The Fear All of Sums

Visibility, transparency, and complying with onerous new regulations such Sarbanes-Oxley are burning issues on the minds of CFOs, CIOs, and other corporate executives. In a roundtable discussion, we hear a variety of perspectives on addressing the challenges

by David Stodder

Continued from Page 2

Karpoff: One response I heard, from a prominent member of the Seattle business community, was: "You know, for public corporations, it's no longer fun to be a board member. What I'm doing is resigning all my public board seats and that's my advice to everybody else." His reason was that board meetings are increasingly about compliance. The benefits of experience — of thinking that you are somehow adding value through your oversight function — is going down, and the potential costs are going up. In fact, a number of firms have been reporting difficulty in retaining and recruiting quality board members.

My second observation is that we're starting to find out quite a bit about what happens to firms that get into trouble. As I said earlier, the market penalties swamp the legal penalties; if you display less than sterling integrity, you risk losing consumer and investor confidence.

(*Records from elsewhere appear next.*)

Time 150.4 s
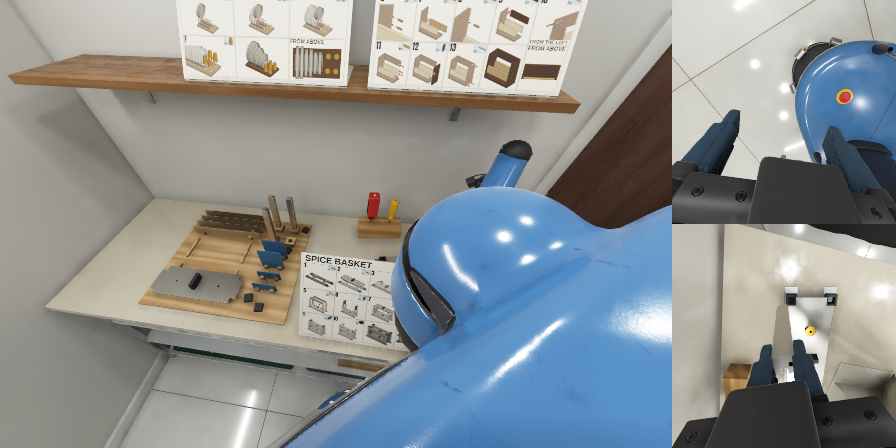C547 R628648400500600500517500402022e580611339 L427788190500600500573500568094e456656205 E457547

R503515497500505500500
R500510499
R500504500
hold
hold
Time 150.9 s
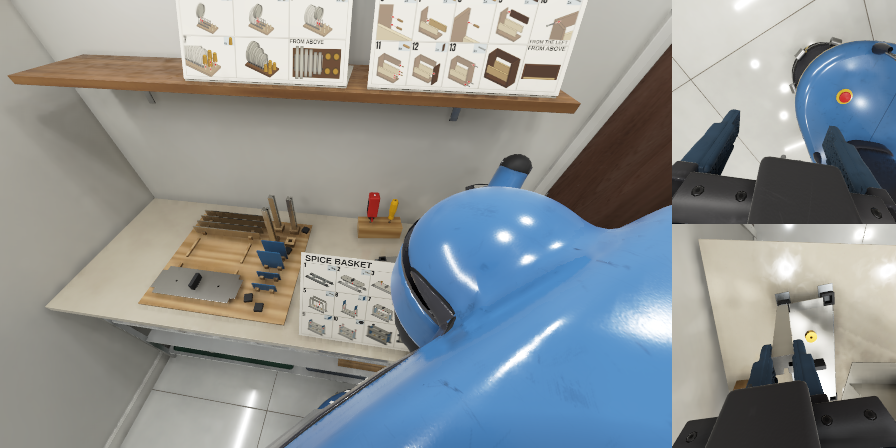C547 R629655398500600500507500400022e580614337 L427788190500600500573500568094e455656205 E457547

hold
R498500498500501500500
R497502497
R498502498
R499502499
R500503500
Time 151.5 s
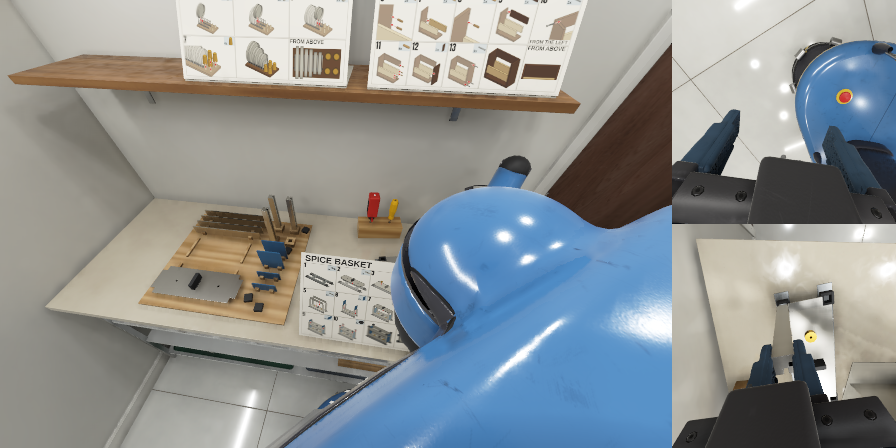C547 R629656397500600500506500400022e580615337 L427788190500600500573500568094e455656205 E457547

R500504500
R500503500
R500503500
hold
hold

You risk losing generous terms on trade credit. You risk higher financing costs. The price of these effects, and the decreased revenues that usually follow, become the market penalty. Now, market penalties differ depending on the misconduct revealed, but for accounting misrepresentation, we are finding out that the penalty is large. We are finding that for every dollar a firm overstates its earnings or inflates its asset value, it takes a hit of two dollars in market penalties.

Audience: Irving, as a CIO, what is the interaction you have with a CFO? Also, how do the both of you balance what we've been talking about here with the needs and desires of a CEO who wants to push the business aggressively?

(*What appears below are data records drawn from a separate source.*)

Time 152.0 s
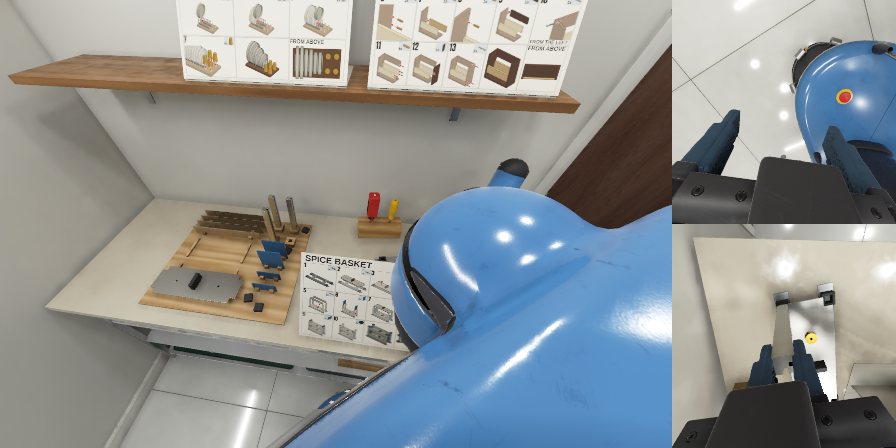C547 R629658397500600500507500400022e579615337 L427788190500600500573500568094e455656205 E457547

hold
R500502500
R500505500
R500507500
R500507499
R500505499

Tyler: I report to the CFO and come from that background as well so I have a little bit of the CFO DNA in me. Here's what strikes me as the challenge here for all of us: Do we take the lemons and make lemonade? How do we make governance a part of our day-to-day behavior, so that it's not additive and punitive, but is instead something that we can use to run our businesses more effectively — and as aggressively as we need to? There shouldn't be any regulation on aggressiveness. However, there should be restraints on greed and fraud, which has always been the case. I don't think it's a matter of calming down the aggressive CEO; we all just need to understand the world we work in and the constraints that exist in the context of doing business. Bad things happen if you do stupid things. We need to find ways of preventing companies from doing stupid things.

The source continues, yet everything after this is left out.